İsimler verdiğimiz “yıldız”lardan, bizlere numune temsil etmesi açısından birkaç örnek vermek yerinde olacaktır.


Hz. Ali (ra)

O, Resulullah’ın damadıydı. Hz. Osman’dan sonra dördüncü halife oldu. Babası Hz. Peygamberin amcası Ebû Talib’tir. Hz. Ali, beş yaşından itibaren Hicret’e kadar Efendimizin (asm) himayesinde büyümüştür. Hz. Hatice’den sonra iman eden ikinci kişidir. Müslüman olduğunda yaşı, henüz 10’dur. Bu sebeple "Müslüman olan ilk erkek ve ilk çocuk" unvanlarına sahiptir. Efendimiz (asm) vefat ettiğinde de 32 yaşındadır.
Efendimiz (asm) ile Hz. Hatice’yi bir gün namaz kılarlarken gördü. Ne yaptıklarını sorunca Efendimiz (asm) ona namazın ne olduğunu, Allah’ın yüceliğini ve şirkin kötülüğünü anlattı. Onu dinleyen kutlu çocuk, gördüğü şeye ilgisiz kalmadı. Müslüman olmakta bir an bile tereddüt etmedi. Müslüman olduğu ve Efendimiz ile birlikte namaz kılmaya başladığı ilk günlere dair, onun karakterini de ortaya koyan şu olay dikkat çeker:
"Davetin ilk günleriydi. Ebû Talib, oğlu Ali’yi Resulullah’ın arkasında namaz kılarken görür. Küçük oğlunun Hz. Muhammed’e (asm) tâbi olduğunu ilk kez bu namazla öğrenir. Ne var ki o, babasının, kendisini namaz kılarken izlediğini fark edince en küçük bir sıkıntı ve telâşa kapılmaz. Namazını bitirince babasının yanına gider. Onunla sözü eğip bükmeden, bahaneler ve kaçamaklar aramadan açık yüreklikle konuşur: ‘Babacığım. Ben Allah’a ve Onun Resulüne iman ettim. Onun söylediklerinin doğruluğuna inandım ve ona tâbi oldum.’ Ebu Talib oğlunun bu sözüne onu destekleyen şu karşılığı verir: "And olsun ki, o, seni iyi ve güzel olandan başka bir şeye çağırmaz; ondan ayrılma." 10 yaşında bir çocuk için oldukça ilginç bir durum değil mi? Efendimiz (asm), Mekke’de artan eziyet ve işkenceler karşısında sahabesinden sonra Medine’ye hicret ederken evinde, yatağında onu bıraktığında Hz. Ali henüz 22 yaşında bir ‘yıldız”dır. O sırada Peygamberimizin evi, Allahın Peygamberini öldürmeye and içip, kılıçlarını çekmiş Mekkeli müşriklerce kuşatılmıştı. "Allahın Aslanı" unvanını ona Efendimiz vermişti. Çocukluğu da dâhil her zaman Resulullah’ın yanında oldu. Efendimizin eşsiz terbiyesiyle günden güne olgunlaştı. Resulullah’ın vahiy kâtipliğini yaptı. Tefsir, Hadis ve Fıkıhta sahabenin ileri gelenlerinden biri oldu. Resulullah (asm) onun hakkında "ilim beldesinin kapısı" diyerek onu ümmetin en bilgin kişisi ilan etti. Bu genç “yıldız”, erken çocukluk döneminden itibaren kalbinde İslâmı ve İslâmın ona yüklediği tüm sorumluluk ve yüklerini layıkıyla taşıdı.
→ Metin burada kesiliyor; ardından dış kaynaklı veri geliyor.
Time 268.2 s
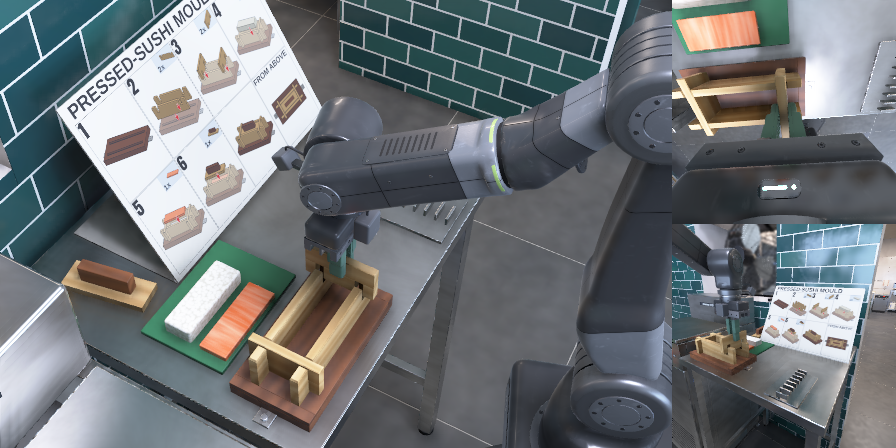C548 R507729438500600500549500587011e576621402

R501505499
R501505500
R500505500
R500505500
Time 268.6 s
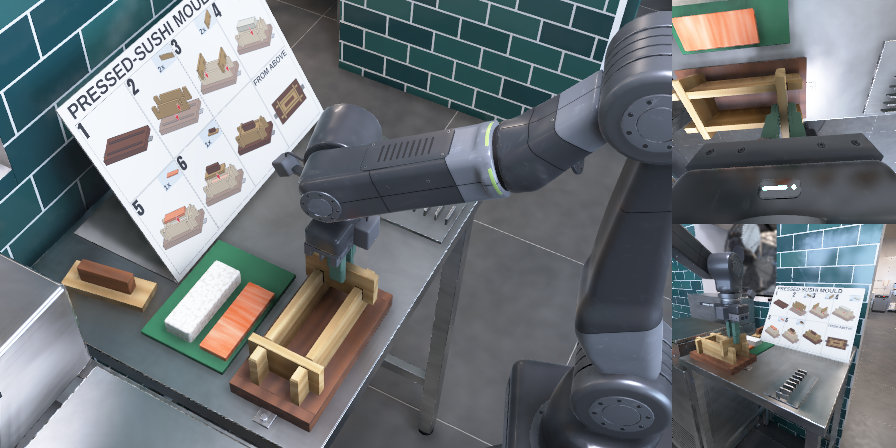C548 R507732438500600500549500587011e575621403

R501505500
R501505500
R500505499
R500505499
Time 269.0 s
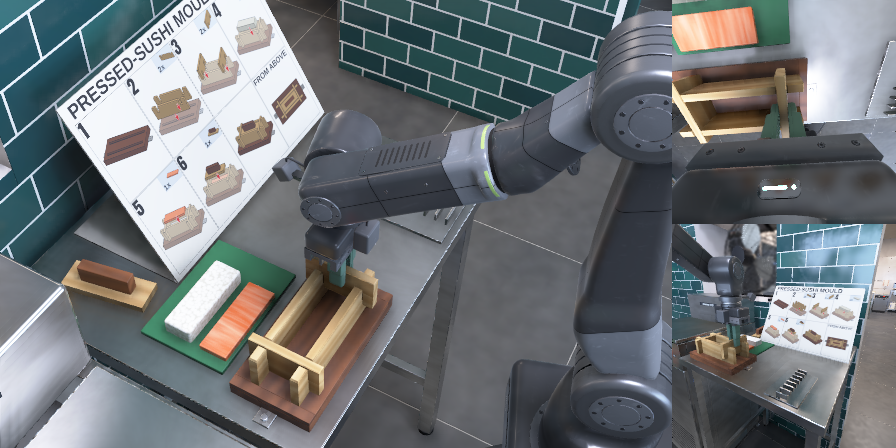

Hz. Cafer b. Ebu Talib (ra)

Hz. Ali’nin ağabeyidir. Resulullah ondan "Miskinlerin Babası" ve "İki Kanatlı" diye bahseder. Takvalı, mütevazı bir duruşu vardır. Cafer de ilk Müslüman olanlardan biridir. Resulullah (asm) henüz Erkam’ın evinden İslâmı yaymaya başlamadan önce 20 yaşlarında Müslüman olup, genç sahabeler arasına katıldı. Eşi Esmâ binti Umeys de onunla aynı gün Müslüman oldu. Her ikisi de İslâm düşmanlarının eziyet ve işkencelerinden paylarını düşeni aldılar. Hz. Cafer’in hayatı da kardeşi Hz. Ali gibi İslâmın güzellikleriyle dopdoluydu. Ancak hayatında iki önemli olay ön plana çıkar; eşiyle Habeşistan’a hicret etmesi, orada Necâşî ve Mekkeli müşriklerin huzurunda yaptığı konuşmayla Necaşî’nin kalbini fethetmesi. Böylelikle beraberindeki tüm Müslüman muhacirlerin Habeşistan’da güven ve huzur içinde yaşamaları sağlanmış oldu. Diğeri de Mûte savaşında gösterdiği kahramanlık ve ardından şehit olmasıdır.
Hz. Cafer, Mûte’de ordunun ikinci komutanıdır. Yaşı henüz 39’dur. Kendisinden yaşça büyük sahabeler olmasına rağmen Efendimiz onun komutan olmasını uygun görmüştür. İslâm ordusunun ilk komutanı Zeyd bin Hârise şehit olunca komuta ona geçer… Savaş sonunda, Medine’de Allah Resulü, Hz. Cafer’in evine gider ve şahadetini bildirir. Onun evlatlarını bağrına basıp, onlarla birlikte gözyaşı döker. Hz. Cafer onun için amcasının oğlu olmasının çok ötesinde kıymetli bir genç “yıldız”dır.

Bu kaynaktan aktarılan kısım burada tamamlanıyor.